Cette maladie touche principalement le tronc et les branches, se manifestant par des fissures dans l’écorce, des zones enfoncées ou des écoulements anormaux au niveau des lésions. Le champignon pénètre le plus souvent par des plaies de taille mal cicatrisées ou par des blessures mécaniques accidentelles. Face à un cas confirmé, la suppression rapide des branches infectées avec des outils soigneusement désinfectés reste la seule action susceptible de limiter la propagation, sans garantie absolue de sauver l’arbre dans les cas les plus avancés.

L’anthracnose et les autres maladies fongiques à surveiller
L’anthracnose provoque des taches brunes sur le feuillage, accompagnées d’une déformation progressive des jeunes pousses touchées par cette infection fongique. Cette pathologie, favorisée par un printemps particulièrement humide, s’attaque en priorité aux jeunes feuilles encore tendres avant de se propager éventuellement au reste de l’arbre si les conditions climatiques restent favorables à son développement.
D’autres pathologies plus rares, comme certaines pourritures racinaires liées à un excès d’humidité prolongé au niveau du système racinaire, peuvent également affaiblir progressivement l’arbre sans symptôme immédiatement visible sur le feuillage. Un diagnostic professionnel reste recommandé dès que vous observez un dépérissement général sans cause évidente, ce type de pathologie souterraine restant particulièrement difficile à identifier par un simple examen visuel des parties aériennes.

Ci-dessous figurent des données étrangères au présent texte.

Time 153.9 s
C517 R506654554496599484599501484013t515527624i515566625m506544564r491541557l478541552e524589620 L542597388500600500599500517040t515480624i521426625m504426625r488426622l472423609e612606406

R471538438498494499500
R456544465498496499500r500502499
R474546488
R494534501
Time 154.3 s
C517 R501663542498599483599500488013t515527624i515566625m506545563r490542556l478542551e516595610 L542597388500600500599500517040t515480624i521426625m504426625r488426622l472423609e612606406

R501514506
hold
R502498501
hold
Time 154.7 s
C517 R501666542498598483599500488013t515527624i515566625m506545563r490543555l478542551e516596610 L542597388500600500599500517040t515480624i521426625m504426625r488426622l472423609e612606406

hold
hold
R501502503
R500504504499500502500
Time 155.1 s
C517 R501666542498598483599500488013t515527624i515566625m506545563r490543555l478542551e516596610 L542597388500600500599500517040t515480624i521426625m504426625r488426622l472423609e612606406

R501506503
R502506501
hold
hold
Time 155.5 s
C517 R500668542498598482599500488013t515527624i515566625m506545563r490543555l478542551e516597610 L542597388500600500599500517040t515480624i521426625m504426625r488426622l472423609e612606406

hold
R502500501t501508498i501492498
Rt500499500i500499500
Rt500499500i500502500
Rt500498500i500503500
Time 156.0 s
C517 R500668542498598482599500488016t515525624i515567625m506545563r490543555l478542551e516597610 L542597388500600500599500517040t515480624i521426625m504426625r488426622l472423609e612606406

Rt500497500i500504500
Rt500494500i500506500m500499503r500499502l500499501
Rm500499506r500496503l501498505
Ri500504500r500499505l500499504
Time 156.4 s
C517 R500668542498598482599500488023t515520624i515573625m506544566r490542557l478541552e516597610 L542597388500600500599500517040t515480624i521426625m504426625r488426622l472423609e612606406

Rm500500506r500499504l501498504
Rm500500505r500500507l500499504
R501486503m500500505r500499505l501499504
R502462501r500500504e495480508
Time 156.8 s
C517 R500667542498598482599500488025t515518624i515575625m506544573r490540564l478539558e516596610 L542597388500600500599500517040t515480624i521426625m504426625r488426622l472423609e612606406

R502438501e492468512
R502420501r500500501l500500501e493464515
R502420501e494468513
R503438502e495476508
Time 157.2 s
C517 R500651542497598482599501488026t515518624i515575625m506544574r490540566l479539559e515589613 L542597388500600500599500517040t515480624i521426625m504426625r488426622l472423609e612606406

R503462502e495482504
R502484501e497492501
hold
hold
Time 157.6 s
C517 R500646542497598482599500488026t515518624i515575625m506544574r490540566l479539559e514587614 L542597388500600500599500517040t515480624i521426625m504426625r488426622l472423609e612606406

Les ravageurs qui fragilisent également l’arbre
Au-delà des maladies fongiques et bactériennes, certains insectes ravageurs s’attaquent directement au bois du mûrier platane, notamment le longicorne tigre, dont les larves creusent des galeries profondes dans le tronc et les branches principales. Cette infestation, particulièrement destructrice lorsqu’elle n’est pas traitée à temps, peut entraîner un dépérissement progressif de l’arbre sur plusieurs années, voire sa mort si l’infestation reste importante et non maîtrisée.
Surveillez régulièrement l’apparition de petits trous circulaires dans l’écorce, accompagnés parfois de sciure au pied de l’arbre, des signes caractéristiques de la présence de ces insectes xylophages. Un traitement spécifique appliqué rapidement, combiné à l’élimination des parties les plus atteintes, limite considérablement les dégâts sur le long terme.